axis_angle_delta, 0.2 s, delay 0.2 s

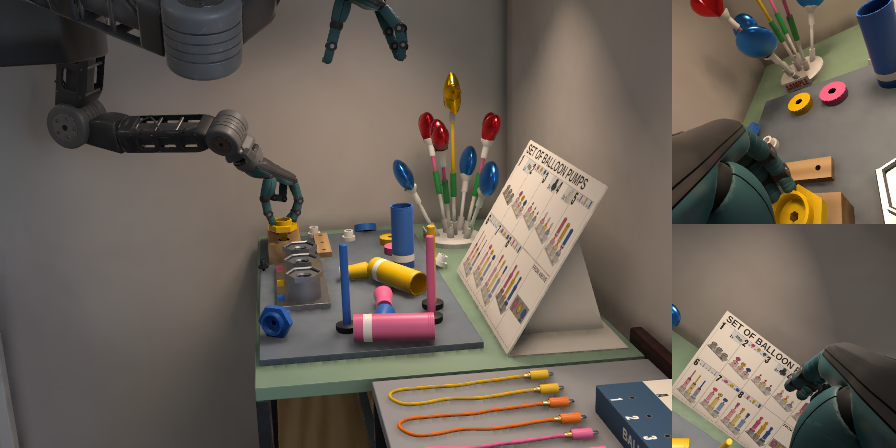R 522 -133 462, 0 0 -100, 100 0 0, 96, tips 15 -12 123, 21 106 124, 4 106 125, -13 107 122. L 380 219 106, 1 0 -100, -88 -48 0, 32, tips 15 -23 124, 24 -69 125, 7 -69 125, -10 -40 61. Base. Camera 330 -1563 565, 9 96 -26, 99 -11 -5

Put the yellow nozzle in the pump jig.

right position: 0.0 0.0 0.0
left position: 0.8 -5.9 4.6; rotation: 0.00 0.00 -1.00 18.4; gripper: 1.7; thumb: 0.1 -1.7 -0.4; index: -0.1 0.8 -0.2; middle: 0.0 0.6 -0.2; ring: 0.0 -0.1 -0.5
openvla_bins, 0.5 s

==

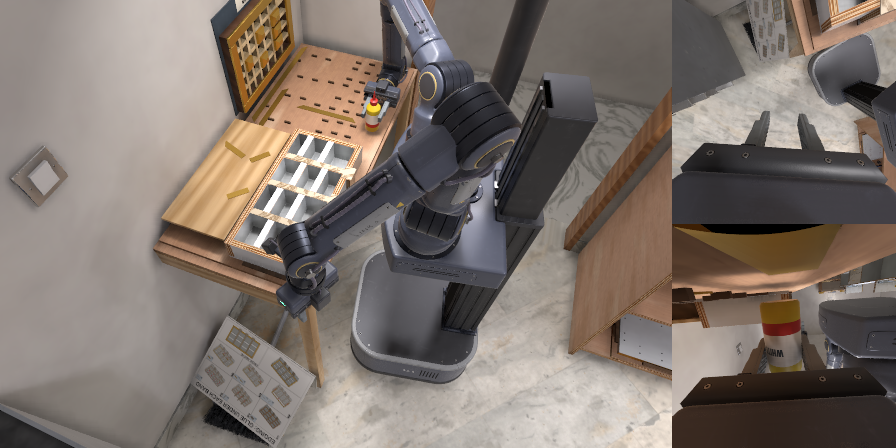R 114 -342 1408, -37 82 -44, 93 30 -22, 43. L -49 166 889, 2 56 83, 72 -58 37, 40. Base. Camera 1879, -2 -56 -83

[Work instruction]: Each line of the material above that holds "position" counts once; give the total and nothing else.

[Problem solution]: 2